Although the doctor conceded that he never told Bundy not to work, he admitted that he was not cognizant of whether Bundy was under Dr. Chaudhuri’s care during the same period or whether the patient had been certified as disabled or unable to be gainfully employed.
When counsel for National asked Dr. Mosch if he had an opinion, based on the three office visits, as to whether Bundy, to a reasonable medical certainty, was wholly disabled from performing any gainful occupation for which he might be qualified at that time to perform, he stated: “That during part of that time the patient would have been able to perform some gainful occupation.”
However, on cross-examination by Bundy’s counsel, the doctor opined further that:
... when [Bundy] had his severe headaches he would not then be able to fulfill the usual duties for which he might have been hired. He wouldn’t be a full time employee when he had to leave because of the headache[s].
******
... So during the time when he had the headaches he would have been incapable of full time employment.
A reading of Dr.
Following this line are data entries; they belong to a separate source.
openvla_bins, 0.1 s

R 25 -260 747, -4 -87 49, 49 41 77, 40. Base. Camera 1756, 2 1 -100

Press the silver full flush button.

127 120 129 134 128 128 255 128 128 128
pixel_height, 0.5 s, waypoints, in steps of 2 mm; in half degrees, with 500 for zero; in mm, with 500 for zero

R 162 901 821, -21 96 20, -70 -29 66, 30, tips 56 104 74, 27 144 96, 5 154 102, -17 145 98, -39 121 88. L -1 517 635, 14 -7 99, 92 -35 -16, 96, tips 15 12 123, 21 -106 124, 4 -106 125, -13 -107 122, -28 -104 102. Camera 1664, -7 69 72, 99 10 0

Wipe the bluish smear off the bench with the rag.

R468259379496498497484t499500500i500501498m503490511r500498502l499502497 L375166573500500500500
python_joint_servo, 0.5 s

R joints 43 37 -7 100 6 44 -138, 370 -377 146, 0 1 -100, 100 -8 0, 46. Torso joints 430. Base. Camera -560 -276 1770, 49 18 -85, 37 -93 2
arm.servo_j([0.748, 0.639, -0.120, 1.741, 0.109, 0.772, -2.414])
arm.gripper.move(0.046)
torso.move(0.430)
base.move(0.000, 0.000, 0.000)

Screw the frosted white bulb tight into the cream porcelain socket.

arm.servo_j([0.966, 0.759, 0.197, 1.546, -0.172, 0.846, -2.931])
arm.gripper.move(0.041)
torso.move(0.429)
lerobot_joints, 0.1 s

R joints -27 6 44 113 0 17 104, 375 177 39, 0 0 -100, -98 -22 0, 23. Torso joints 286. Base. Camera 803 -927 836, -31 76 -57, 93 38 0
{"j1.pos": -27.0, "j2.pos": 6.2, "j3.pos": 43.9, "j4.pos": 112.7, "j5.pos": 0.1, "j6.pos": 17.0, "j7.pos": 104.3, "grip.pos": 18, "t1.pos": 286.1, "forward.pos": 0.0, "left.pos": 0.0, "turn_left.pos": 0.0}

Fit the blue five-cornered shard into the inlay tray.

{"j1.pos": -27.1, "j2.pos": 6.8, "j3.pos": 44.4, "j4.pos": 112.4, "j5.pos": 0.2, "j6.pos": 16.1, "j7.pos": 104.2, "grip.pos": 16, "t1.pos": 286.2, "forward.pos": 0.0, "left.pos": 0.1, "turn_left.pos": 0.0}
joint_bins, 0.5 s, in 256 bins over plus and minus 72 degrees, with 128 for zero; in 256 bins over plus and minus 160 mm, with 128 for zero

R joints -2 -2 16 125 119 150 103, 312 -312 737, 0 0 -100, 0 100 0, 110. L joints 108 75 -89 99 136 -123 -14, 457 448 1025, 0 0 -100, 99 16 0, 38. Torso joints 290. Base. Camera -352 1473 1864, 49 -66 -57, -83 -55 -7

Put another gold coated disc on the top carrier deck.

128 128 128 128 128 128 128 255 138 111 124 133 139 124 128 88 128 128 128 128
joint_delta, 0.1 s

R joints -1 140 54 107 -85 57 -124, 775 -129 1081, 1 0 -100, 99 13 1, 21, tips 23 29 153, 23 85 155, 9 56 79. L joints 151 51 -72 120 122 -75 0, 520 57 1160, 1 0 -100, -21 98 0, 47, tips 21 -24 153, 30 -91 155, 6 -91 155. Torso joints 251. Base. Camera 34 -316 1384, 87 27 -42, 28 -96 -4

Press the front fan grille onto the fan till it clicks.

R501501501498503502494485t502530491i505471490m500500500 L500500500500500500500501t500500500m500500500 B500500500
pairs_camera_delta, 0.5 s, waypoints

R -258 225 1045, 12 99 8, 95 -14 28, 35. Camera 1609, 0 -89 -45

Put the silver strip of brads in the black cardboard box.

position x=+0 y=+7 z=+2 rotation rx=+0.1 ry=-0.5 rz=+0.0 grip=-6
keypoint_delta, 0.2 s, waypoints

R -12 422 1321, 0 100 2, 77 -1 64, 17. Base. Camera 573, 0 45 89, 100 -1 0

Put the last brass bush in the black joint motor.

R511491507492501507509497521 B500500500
Chaudhuri’s deposition indicates that he first saw Bundy on March 18, 1981, which would have been during the period that Bundy was seeing Dr. Mosch.
Between the initial visit with Dr. Chaudhuri and July 22, 1982, Bundy was referred to two other neurosurgeons (Dr. Okawara of the Medical Center at the University of Rochester and Dr. King of the Guthrie Clinic in Sayre, Pa.) and a Dr. Baska, who operated a pain clinic. Based on the correspondence received from these doctors, Dr. Chaudhuri testified:
... we do not have an exact diagnosis as yet. We do feel that he has problems and he would require investigations. Until you come to investigations you don’t know exactly what he has, but he has symptoms and signs, and we feel that he has soft tissue injury to the cervical spine from which he is suffering.
******
I did not feel until we solved his problems and until he was asymptomatic he could go to work.
The doctor noted that since he first saw Bundy, “I don’t think he has made any significant improvement.” Bundy “has got weakness of the right hand; he has restriction of neck movement; and that basically has remained unchanged.”
Although Dr. Chaudhuri’s admission of Bundy to the hospital for 4 days in May of 1981 for continuous traction, followed by home treatment with intermittent traction, did improve the patient’s condition so as to allow him to bend and lift some, he cautioned, in regard to the cervical spine injury:
This is an ongoing problem, as I told you. It has been waxing and waning. When the patient’s symptoms get worse we advise him to be more careful. When his*388 symptoms improve then we ask less [sic] careful. Basically his symptoms have been waxing and waning and you know there are sometimes when he came with severe pain and at that time we would restrict any lifting in any way. When his symptoms improve he can lift some.
Additionally, in response to a question regarding Bundy’s testimony at trial that he was getting “worse” and the doctor’s “waxing and waning” theory, Dr. Chaudhuri answered:
Well, his symptoms are getting more frequent, you know, or acute; there are more frequent attacks than before. He seems to be seen [by me] more and more often than before.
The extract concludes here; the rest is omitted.